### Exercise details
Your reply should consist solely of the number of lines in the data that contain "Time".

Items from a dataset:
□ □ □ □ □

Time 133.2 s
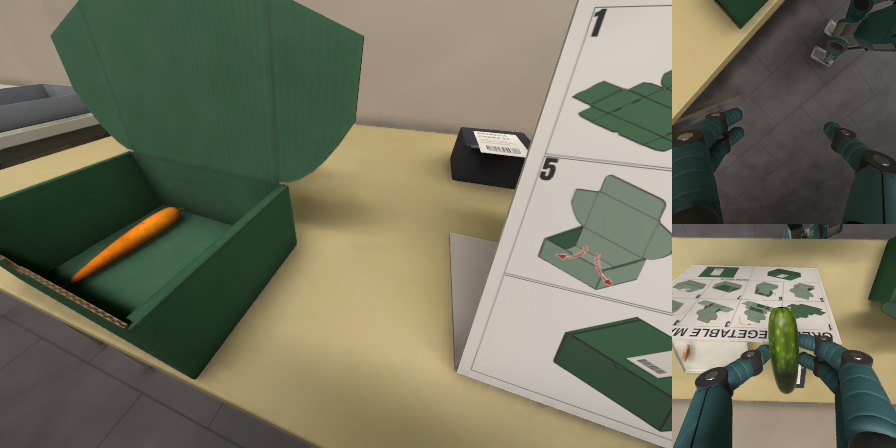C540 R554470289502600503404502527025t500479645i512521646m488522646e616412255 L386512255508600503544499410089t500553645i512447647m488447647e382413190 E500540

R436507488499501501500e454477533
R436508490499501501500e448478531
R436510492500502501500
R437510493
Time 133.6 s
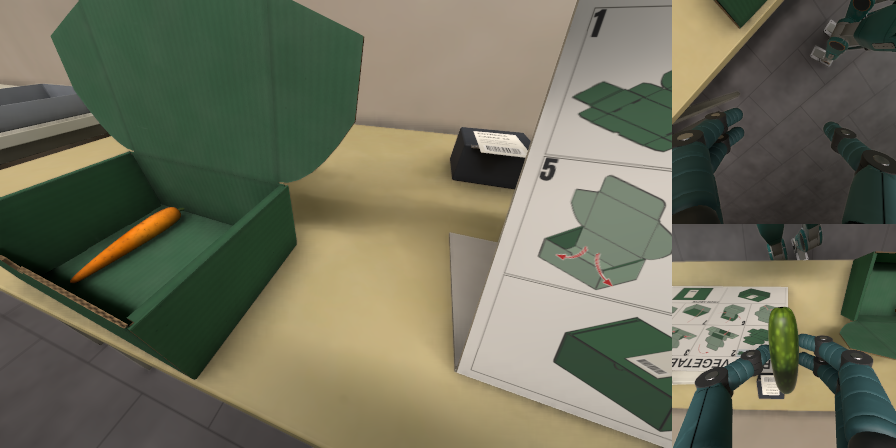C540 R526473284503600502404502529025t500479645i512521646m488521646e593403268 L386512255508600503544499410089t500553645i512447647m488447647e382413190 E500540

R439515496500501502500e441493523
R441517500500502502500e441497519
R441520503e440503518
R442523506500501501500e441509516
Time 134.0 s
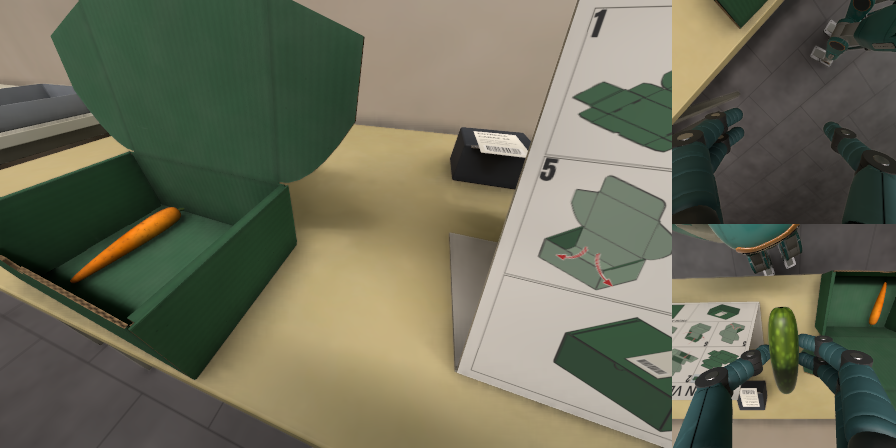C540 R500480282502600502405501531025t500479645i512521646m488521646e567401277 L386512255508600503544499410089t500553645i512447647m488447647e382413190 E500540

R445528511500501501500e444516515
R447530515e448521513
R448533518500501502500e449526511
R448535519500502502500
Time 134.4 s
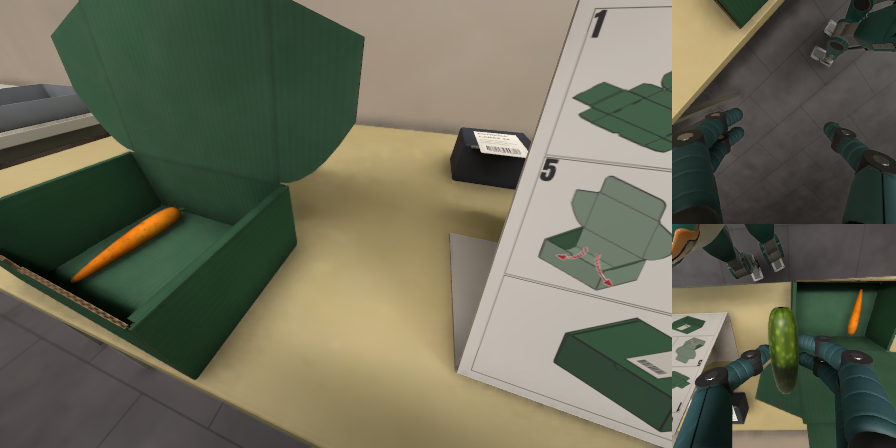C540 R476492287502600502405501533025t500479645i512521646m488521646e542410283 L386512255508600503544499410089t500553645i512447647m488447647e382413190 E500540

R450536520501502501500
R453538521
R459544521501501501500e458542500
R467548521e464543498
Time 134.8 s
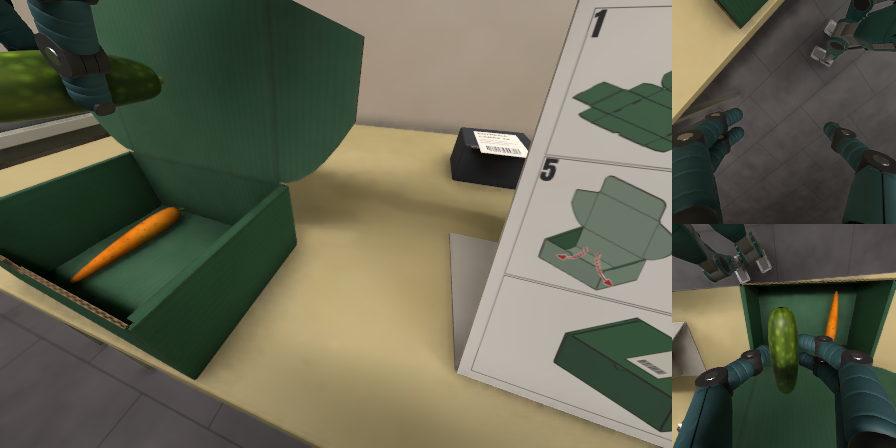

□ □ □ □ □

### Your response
5